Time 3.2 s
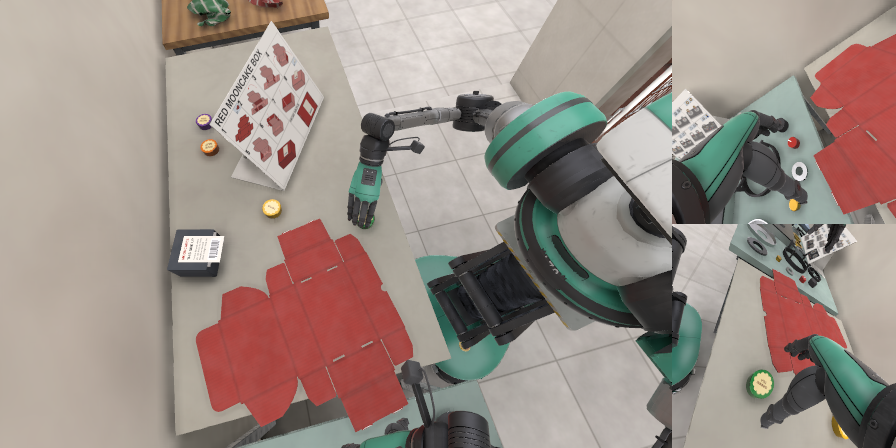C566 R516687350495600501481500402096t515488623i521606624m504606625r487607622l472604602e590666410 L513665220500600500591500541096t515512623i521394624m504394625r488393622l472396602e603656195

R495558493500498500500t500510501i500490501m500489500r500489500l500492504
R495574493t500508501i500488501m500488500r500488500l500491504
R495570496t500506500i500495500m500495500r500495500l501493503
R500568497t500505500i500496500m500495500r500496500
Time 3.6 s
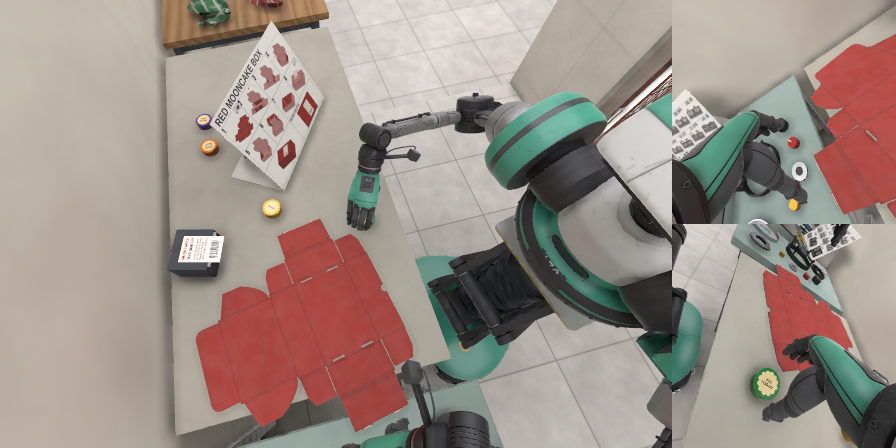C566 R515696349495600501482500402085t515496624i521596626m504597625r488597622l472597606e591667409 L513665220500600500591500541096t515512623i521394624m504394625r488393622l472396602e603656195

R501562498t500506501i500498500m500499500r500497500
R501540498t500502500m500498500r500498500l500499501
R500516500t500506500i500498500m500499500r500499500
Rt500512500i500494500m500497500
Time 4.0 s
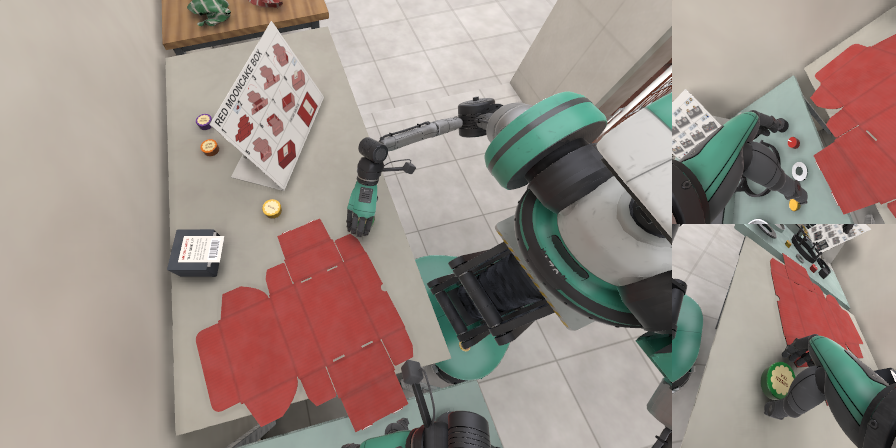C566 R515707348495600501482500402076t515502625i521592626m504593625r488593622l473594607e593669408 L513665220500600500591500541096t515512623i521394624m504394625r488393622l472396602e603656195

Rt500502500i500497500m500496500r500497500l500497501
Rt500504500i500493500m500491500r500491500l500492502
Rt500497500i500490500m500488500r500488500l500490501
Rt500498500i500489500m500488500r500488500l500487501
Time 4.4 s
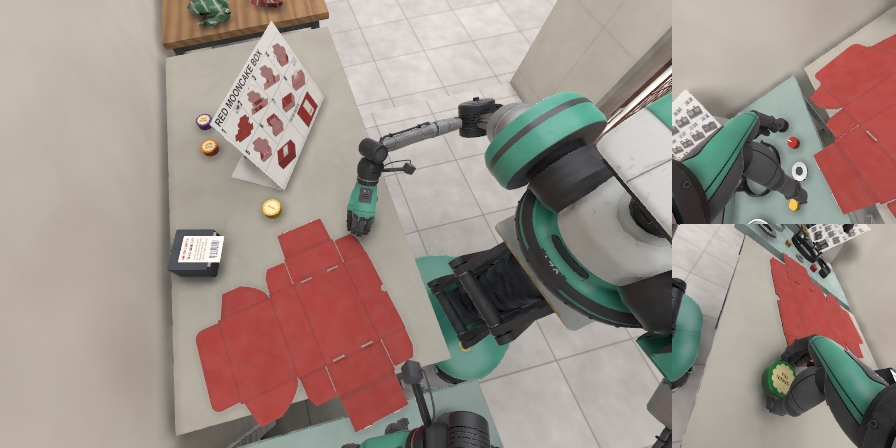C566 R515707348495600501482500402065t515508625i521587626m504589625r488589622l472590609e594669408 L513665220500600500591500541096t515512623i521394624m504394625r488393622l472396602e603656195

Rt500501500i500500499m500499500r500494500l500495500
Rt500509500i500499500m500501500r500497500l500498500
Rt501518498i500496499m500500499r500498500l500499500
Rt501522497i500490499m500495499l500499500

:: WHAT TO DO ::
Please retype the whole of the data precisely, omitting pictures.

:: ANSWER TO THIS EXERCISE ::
Time 3.2 s
C566 R516687350495600501481500402096t515488623i521606624m504606625r487607622l472604602e590666410 L513665220500600500591500541096t515512623i521394624m504394625r488393622l472396602e603656195

R495558493500498500500t500510501i500490501m500489500r500489500l500492504
R495574493t500508501i500488501m500488500r500488500l500491504
R495570496t500506500i500495500m500495500r500495500l501493503
R500568497t500505500i500496500m500495500r500496500
Time 3.6 s
C566 R515696349495600501482500402085t515496624i521596626m504597625r488597622l472597606e591667409 L513665220500600500591500541096t515512623i521394624m504394625r488393622l472396602e603656195

R501562498t500506501i500498500m500499500r500497500
R501540498t500502500m500498500r500498500l500499501
R500516500t500506500i500498500m500499500r500499500
Rt500512500i500494500m500497500
Time 4.0 s
C566 R515707348495600501482500402076t515502625i521592626m504593625r488593622l473594607e593669408 L513665220500600500591500541096t515512623i521394624m504394625r488393622l472396602e603656195

Rt500502500i500497500m500496500r500497500l500497501
Rt500504500i500493500m500491500r500491500l500492502
Rt500497500i500490500m500488500r500488500l500490501
Rt500498500i500489500m500488500r500488500l500487501
Time 4.4 s
C566 R515707348495600501482500402065t515508625i521587626m504589625r488589622l472590609e594669408 L513665220500600500591500541096t515512623i521394624m504394625r488393622l472396602e603656195

Rt500501500i500500499m500499500r500494500l500495500
Rt500509500i500499500m500501500r500497500l500498500
Rt501518498i500496499m500500499r500498500l500499500
Rt501522497i500490499m500495499l500499500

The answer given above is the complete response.